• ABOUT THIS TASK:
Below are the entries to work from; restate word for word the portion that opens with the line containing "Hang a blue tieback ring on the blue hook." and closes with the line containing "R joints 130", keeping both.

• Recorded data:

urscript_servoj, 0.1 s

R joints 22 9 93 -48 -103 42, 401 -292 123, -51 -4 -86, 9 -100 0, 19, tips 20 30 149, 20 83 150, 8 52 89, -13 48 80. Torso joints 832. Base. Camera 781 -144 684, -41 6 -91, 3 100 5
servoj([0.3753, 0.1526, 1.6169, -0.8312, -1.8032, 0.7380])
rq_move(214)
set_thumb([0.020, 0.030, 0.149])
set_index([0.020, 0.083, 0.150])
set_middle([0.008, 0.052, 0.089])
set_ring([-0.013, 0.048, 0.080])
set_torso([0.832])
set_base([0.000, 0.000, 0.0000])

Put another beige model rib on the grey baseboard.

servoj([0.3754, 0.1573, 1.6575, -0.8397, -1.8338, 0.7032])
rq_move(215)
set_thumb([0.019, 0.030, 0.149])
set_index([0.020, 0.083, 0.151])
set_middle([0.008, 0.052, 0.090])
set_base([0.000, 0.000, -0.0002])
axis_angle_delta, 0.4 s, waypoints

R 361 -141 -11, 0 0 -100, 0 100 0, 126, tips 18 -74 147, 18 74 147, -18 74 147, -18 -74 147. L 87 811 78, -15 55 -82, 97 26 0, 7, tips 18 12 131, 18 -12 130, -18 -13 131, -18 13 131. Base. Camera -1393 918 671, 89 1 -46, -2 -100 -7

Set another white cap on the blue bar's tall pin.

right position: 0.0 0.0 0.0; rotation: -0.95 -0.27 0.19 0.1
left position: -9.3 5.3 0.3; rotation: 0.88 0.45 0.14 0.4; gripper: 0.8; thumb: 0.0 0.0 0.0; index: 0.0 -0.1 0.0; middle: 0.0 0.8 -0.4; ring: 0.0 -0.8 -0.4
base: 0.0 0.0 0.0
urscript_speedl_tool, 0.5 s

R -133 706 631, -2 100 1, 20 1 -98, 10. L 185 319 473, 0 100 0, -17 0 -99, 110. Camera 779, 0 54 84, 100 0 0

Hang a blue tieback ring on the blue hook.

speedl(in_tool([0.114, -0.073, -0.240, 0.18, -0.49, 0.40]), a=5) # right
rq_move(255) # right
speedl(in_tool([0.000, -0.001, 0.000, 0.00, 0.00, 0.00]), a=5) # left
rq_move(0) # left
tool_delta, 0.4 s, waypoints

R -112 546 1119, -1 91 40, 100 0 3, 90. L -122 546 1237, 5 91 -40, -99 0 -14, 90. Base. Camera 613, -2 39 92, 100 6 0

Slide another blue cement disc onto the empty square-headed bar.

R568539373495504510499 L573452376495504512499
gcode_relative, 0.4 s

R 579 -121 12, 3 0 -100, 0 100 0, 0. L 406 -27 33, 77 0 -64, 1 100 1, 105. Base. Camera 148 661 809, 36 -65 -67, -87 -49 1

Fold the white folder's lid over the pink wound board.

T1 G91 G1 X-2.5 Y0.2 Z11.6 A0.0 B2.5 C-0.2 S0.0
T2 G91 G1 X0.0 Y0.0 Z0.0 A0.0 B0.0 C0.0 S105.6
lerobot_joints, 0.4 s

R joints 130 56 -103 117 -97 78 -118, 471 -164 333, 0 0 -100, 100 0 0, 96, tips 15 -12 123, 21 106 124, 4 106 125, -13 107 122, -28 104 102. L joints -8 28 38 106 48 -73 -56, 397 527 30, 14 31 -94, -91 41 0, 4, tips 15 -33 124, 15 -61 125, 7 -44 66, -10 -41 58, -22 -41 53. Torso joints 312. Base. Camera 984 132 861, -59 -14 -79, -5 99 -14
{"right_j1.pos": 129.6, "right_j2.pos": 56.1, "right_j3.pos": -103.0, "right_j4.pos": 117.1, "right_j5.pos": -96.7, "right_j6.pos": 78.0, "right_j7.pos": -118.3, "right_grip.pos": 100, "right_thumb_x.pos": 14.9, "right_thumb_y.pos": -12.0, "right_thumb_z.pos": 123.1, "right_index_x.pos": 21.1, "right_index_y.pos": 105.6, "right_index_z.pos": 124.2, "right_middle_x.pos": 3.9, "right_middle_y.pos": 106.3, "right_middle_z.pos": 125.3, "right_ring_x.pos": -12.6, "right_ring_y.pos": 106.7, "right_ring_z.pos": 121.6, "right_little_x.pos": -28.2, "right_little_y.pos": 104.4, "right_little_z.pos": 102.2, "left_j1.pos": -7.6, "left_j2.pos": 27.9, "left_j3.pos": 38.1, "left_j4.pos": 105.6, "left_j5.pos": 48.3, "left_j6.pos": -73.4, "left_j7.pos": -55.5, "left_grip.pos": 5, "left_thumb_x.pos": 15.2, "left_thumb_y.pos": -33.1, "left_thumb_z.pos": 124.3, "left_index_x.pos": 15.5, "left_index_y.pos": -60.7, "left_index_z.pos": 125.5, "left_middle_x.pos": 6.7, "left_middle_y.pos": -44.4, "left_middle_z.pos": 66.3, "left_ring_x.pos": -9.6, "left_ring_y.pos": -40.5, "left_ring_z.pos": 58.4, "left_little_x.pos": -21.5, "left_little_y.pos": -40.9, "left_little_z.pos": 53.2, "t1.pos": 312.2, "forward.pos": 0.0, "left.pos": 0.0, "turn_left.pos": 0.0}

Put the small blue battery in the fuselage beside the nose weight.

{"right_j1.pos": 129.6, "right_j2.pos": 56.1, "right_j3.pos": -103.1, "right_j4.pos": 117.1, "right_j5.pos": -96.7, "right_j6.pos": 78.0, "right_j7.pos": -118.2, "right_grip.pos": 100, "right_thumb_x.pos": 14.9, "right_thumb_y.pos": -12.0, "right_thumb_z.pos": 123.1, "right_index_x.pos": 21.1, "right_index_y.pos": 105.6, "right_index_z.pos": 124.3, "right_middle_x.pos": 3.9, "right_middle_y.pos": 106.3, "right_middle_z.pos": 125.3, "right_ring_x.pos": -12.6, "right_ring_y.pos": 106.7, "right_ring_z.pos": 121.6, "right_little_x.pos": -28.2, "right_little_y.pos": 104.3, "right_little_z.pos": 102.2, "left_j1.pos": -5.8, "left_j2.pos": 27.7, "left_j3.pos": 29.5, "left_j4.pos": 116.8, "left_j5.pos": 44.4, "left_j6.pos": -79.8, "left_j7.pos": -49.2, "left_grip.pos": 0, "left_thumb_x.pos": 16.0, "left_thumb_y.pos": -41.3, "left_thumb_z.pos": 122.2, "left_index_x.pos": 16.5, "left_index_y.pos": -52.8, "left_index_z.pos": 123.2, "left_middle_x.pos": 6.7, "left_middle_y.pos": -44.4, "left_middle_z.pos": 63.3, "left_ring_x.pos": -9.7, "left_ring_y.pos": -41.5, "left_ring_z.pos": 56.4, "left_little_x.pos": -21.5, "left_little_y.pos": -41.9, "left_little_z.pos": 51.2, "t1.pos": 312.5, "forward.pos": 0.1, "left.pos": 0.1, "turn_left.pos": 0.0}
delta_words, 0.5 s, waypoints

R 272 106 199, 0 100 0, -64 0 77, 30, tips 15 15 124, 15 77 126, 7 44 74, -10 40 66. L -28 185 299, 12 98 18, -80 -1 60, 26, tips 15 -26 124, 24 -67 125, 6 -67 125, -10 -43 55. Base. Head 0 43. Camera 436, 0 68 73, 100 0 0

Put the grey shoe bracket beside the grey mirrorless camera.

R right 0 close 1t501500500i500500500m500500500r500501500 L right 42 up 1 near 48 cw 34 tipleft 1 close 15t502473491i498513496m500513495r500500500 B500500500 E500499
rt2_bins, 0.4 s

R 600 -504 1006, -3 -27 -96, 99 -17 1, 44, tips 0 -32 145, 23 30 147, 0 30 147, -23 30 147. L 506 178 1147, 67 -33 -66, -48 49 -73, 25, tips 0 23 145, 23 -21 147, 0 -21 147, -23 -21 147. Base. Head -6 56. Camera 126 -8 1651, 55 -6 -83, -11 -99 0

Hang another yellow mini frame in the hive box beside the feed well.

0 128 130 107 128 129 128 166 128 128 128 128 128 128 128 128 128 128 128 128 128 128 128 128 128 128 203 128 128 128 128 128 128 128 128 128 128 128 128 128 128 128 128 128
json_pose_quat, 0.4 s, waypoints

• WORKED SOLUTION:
Hang a blue tieback ring on the blue hook.

speedl(in_tool([0.114, -0.073, -0.240, 0.18, -0.49, 0.40]), a=5) # right
rq_move(255) # right
speedl(in_tool([0.000, -0.001, 0.000, 0.00, 0.00, 0.00]), a=5) # left
rq_move(0) # left
tool_delta, 0.4 s, waypoints

R -112 546 1119, -1 91 40, 100 0 3, 90. L -122 546 1237, 5 91 -40, -99 0 -14, 90. Base. Camera 613, -2 39 92, 100 6 0

Slide another blue cement disc onto the empty square-headed bar.

R568539373495504510499 L573452376495504512499
gcode_relative, 0.4 s

R 579 -121 12, 3 0 -100, 0 100 0, 0. L 406 -27 33, 77 0 -64, 1 100 1, 105. Base. Camera 148 661 809, 36 -65 -67, -87 -49 1

Fold the white folder's lid over the pink wound board.

T1 G91 G1 X-2.5 Y0.2 Z11.6 A0.0 B2.5 C-0.2 S0.0
T2 G91 G1 X0.0 Y0.0 Z0.0 A0.0 B0.0 C0.0 S105.6
lerobot_joints, 0.4 s

R joints 130 56 -103 117 -97 78 -118, 471 -164 333, 0 0 -100, 100 0 0, 96, tips 15 -12 123, 21 106 124, 4 106 125, -13 107 122, -28 104 102. L joints -8 28 38 106 48 -73 -56, 397 527 30, 14 31 -94, -91 41 0, 4, tips 15 -33 124, 15 -61 125, 7 -44 66, -10 -41 58, -22 -41 53. Torso joints 312. Base. Camera 984 132 861, -59 -14 -79, -5 99 -14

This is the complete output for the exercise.